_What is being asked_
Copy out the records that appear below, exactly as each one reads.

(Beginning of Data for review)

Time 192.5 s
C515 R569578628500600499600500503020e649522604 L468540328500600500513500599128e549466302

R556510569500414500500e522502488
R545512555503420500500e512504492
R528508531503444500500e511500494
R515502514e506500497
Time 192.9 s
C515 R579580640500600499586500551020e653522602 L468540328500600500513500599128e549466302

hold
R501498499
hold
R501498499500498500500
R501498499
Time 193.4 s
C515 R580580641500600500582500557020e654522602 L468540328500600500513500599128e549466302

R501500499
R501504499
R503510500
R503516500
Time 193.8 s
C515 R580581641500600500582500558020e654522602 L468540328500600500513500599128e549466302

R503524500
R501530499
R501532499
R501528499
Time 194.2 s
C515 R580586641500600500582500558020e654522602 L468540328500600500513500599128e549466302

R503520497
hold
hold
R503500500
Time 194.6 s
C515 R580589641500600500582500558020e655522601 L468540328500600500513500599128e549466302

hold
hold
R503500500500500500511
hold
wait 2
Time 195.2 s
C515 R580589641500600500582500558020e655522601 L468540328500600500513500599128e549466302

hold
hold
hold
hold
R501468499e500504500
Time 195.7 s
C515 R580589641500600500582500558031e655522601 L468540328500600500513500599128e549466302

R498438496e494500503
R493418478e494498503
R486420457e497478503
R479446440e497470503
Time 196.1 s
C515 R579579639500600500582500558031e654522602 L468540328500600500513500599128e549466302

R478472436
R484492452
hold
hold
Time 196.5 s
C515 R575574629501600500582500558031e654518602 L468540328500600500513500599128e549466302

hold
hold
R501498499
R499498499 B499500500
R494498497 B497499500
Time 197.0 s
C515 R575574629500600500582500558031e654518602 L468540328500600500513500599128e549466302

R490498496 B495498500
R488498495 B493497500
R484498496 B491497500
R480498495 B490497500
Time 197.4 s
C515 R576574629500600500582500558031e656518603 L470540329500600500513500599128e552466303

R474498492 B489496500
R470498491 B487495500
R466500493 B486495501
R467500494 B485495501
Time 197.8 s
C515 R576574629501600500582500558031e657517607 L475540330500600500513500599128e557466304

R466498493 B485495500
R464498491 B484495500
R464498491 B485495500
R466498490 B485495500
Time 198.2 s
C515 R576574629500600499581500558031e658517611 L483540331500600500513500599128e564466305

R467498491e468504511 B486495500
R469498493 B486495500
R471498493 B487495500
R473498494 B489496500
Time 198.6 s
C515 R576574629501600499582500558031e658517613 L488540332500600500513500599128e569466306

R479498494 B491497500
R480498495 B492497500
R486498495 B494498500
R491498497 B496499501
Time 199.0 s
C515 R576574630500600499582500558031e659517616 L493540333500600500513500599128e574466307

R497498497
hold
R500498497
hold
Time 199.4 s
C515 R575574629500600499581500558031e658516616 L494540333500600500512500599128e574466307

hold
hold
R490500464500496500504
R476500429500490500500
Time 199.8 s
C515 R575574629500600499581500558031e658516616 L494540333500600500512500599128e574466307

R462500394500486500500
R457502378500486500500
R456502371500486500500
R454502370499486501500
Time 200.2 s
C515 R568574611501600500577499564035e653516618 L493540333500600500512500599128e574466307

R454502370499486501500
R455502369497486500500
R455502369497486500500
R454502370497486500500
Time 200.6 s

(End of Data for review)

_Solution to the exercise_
Time 192.5 s
C515 R569578628500600499600500503020e649522604 L468540328500600500513500599128e549466302

R556510569500414500500e522502488
R545512555503420500500e512504492
R528508531503444500500e511500494
R515502514e506500497
Time 192.9 s
C515 R579580640500600499586500551020e653522602 L468540328500600500513500599128e549466302

hold
R501498499
hold
R501498499500498500500
R501498499
Time 193.4 s
C515 R580580641500600500582500557020e654522602 L468540328500600500513500599128e549466302

R501500499
R501504499
R503510500
R503516500
Time 193.8 s
C515 R580581641500600500582500558020e654522602 L468540328500600500513500599128e549466302

R503524500
R501530499
R501532499
R501528499
Time 194.2 s
C515 R580586641500600500582500558020e654522602 L468540328500600500513500599128e549466302

R503520497
hold
hold
R503500500
Time 194.6 s
C515 R580589641500600500582500558020e655522601 L468540328500600500513500599128e549466302

hold
hold
R503500500500500500511
hold
wait 2
Time 195.2 s
C515 R580589641500600500582500558020e655522601 L468540328500600500513500599128e549466302

hold
hold
hold
hold
R501468499e500504500
Time 195.7 s
C515 R580589641500600500582500558031e655522601 L468540328500600500513500599128e549466302

R498438496e494500503
R493418478e494498503
R486420457e497478503
R479446440e497470503
Time 196.1 s
C515 R579579639500600500582500558031e654522602 L468540328500600500513500599128e549466302

R478472436
R484492452
hold
hold
Time 196.5 s
C515 R575574629501600500582500558031e654518602 L468540328500600500513500599128e549466302

hold
hold
R501498499
R499498499 B499500500
R494498497 B497499500
Time 197.0 s
C515 R575574629500600500582500558031e654518602 L468540328500600500513500599128e549466302

R490498496 B495498500
R488498495 B493497500
R484498496 B491497500
R480498495 B490497500
Time 197.4 s
C515 R576574629500600500582500558031e656518603 L470540329500600500513500599128e552466303

R474498492 B489496500
R470498491 B487495500
R466500493 B486495501
R467500494 B485495501
Time 197.8 s
C515 R576574629501600500582500558031e657517607 L475540330500600500513500599128e557466304

R466498493 B485495500
R464498491 B484495500
R464498491 B485495500
R466498490 B485495500
Time 198.2 s
C515 R576574629500600499581500558031e658517611 L483540331500600500513500599128e564466305

R467498491e468504511 B486495500
R469498493 B486495500
R471498493 B487495500
R473498494 B489496500
Time 198.6 s
C515 R576574629501600499582500558031e658517613 L488540332500600500513500599128e569466306

R479498494 B491497500
R480498495 B492497500
R486498495 B494498500
R491498497 B496499501
Time 199.0 s
C515 R576574630500600499582500558031e659517616 L493540333500600500513500599128e574466307

R497498497
hold
R500498497
hold
Time 199.4 s
C515 R575574629500600499581500558031e658516616 L494540333500600500512500599128e574466307

hold
hold
R490500464500496500504
R476500429500490500500
Time 199.8 s
C515 R575574629500600499581500558031e658516616 L494540333500600500512500599128e574466307

R462500394500486500500
R457502378500486500500
R456502371500486500500
R454502370499486501500
Time 200.2 s
C515 R568574611501600500577499564035e653516618 L493540333500600500512500599128e574466307

R454502370499486501500
R455502369497486500500
R455502369497486500500
R454502370497486500500
Time 200.6 s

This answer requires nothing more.